皮衣蒙面人陰鷙的盯著面無血色,傲然挺立,正暗自運功調息的白霜鷹。嗄嗄怪笑一聲,彈身電摯星火般撲了上去,形同一頭兇暴的猛鷙在獵食一只可憐楚楚的小鳥。

內力巨耗的白霜鷹已成強弩之末,敵人的功力占有壓倒性的優勢,硬撐下去,後果不堪設想,然則生性冷傲的他全然沒有脫逃的念頭,大有寧為正碎,不為瓦全的硬骨頭精神。

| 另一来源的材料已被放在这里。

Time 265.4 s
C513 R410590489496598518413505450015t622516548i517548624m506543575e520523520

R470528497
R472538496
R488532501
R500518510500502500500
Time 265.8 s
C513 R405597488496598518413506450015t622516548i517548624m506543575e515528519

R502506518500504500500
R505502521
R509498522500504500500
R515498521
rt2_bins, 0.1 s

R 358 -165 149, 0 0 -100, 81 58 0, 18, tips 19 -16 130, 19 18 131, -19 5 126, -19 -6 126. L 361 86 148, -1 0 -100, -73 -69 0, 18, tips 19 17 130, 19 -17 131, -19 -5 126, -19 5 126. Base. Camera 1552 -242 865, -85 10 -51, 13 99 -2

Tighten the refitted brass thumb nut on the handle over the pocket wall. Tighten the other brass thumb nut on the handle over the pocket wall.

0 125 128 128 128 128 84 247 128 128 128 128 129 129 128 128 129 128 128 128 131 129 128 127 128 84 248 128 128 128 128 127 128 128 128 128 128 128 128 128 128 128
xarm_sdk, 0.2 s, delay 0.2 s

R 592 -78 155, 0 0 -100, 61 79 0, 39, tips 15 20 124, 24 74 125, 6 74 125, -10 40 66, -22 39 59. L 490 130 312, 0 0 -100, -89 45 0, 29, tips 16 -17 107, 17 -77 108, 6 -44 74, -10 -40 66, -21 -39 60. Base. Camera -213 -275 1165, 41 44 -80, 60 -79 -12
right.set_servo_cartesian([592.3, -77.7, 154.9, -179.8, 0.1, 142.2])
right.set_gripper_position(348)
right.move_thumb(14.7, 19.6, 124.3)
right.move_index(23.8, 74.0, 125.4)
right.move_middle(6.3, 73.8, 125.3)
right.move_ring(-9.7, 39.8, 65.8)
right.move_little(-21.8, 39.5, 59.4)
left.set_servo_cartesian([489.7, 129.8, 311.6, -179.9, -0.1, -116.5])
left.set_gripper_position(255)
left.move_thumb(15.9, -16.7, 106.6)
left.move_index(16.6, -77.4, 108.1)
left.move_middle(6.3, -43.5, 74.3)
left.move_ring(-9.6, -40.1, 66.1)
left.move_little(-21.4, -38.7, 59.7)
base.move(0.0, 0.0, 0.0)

他毅然咬緊牙關,朝右側彈射,去勢如電的欺往一棵粗大的樹後,試圖利用樹木的掩護暫避敵人的鋒芒。

殊不知,他快得如電,蒙面人比電更快。

一條虎彪彪的黑影挾著一抹流星曳過蒼穹也似的晶亮光尾在黑暗中疾劃而過,頓時,白霜鷹的眉心,脖頸,胸膛,小肚四處要害全在攻擊中,奇強的罡風觸體生寒,若不趕快發招架擋,勢必有血肉橫飛,頭顱滾落的危險。

白霜鷹雖遭受重創,功力虛弱,但應便能力不減平時,就在那奇強剛猛的勁氣即將觸體的毫秒間,他急忙仰面倒向地面,那一溜晶亮的綠光自虛空裏擦過,將他飄起的衣袂撕得碎屑紛飛。

白霜鷹急中生智的這一著應便之策大出皮衣蒙面人的意料之外。當下朝後火速飄退五尺,毫不稍停的再次電撲而上。

驀在此刻,一陣衣袂拂動枝葉的颯然風聲自左側上空傳至,一道灰影捷逾鬼魅的飄掠而出,一抹劃空流星曳尾般的劍芒迅疾點向皮衣蒙面人的左太陽穴。

皮衣蒙面人趕忙旋身收住去勢,左臂輕便的一揮,一股撼山拔岳的氣流隨手揮出,怒海狂飈的暴卷那條突然閃現的人影。

與此同時,白霜鷹旱地拔蔥的彈起身形,急於星火的隱向那棵高大的巨樹後面。

“波””嗖”

掌風撞擊劍氣的震響聲起處,那條灰影被剛猛的掌風迫得急促的朝後飄退尋丈,停身於一棵大樹的椏枝上方。

白霜鷹用感恩的目光探視過去,嗯,來者是位豐神傻朗,剛毅勇武,風姿煥發的青年武士。

一身灰布長衫迎著瑟瑟的夜風忽忽的招展。

一把閃閃生輝的長劍,劍尖堅直朝上,劍身朝後緊貼臂膀的把在右手中,這是昆侖派弟子慣有的執劍英勢。

皮衣蒙面人那陰鷙,惡毒的梭芒剛一照定灰衫青年的面孔,竟然駭得倒退一步,驚訝的道了一聲:“羽劍公子。”

灰衫青年瞟了一眼皮衣蒙面人手裏那閃耀著碧綠光芒的碧血劍,臉上立刻浮現出無比駭異,無比驚栗,無比疑懼的神色,僵窒了一下,栗然道:“碧血劍。”

此際,皮衣蒙面人的眼神中透露著一種意外的驚訝,他似乎早就熟識這位突然現身攪局的灰衫青年,他嗄嗄怪笑著,冷冰冰的道:“羽劍公子,你擾亂了本座的好事該當何罪?”

羽劍公子斂住驚魂,厲聲道:“你是什麽人?為何要對這位朋友苦苦相逼?失傳武林百年的碧血劍怎麽會在你手中?”

皮衣蒙面人的目芒又恢覆了往常的陰鷙,狠眼瞪視著羽劍公子,陰森森的道:“本座是誰?你無須知道,本座要殺誰,你也管不著。”

羽劍公子微微一怔,毫不示弱的道:“華某人今天就偏要管,你又當如何?”

皮衣蒙面人陰沈著語音,殘酷的道:“姓華的,你好大的口氣,本座遺憾的告訴你,看見了本座的碧血劍,你就休想走出這片林子。”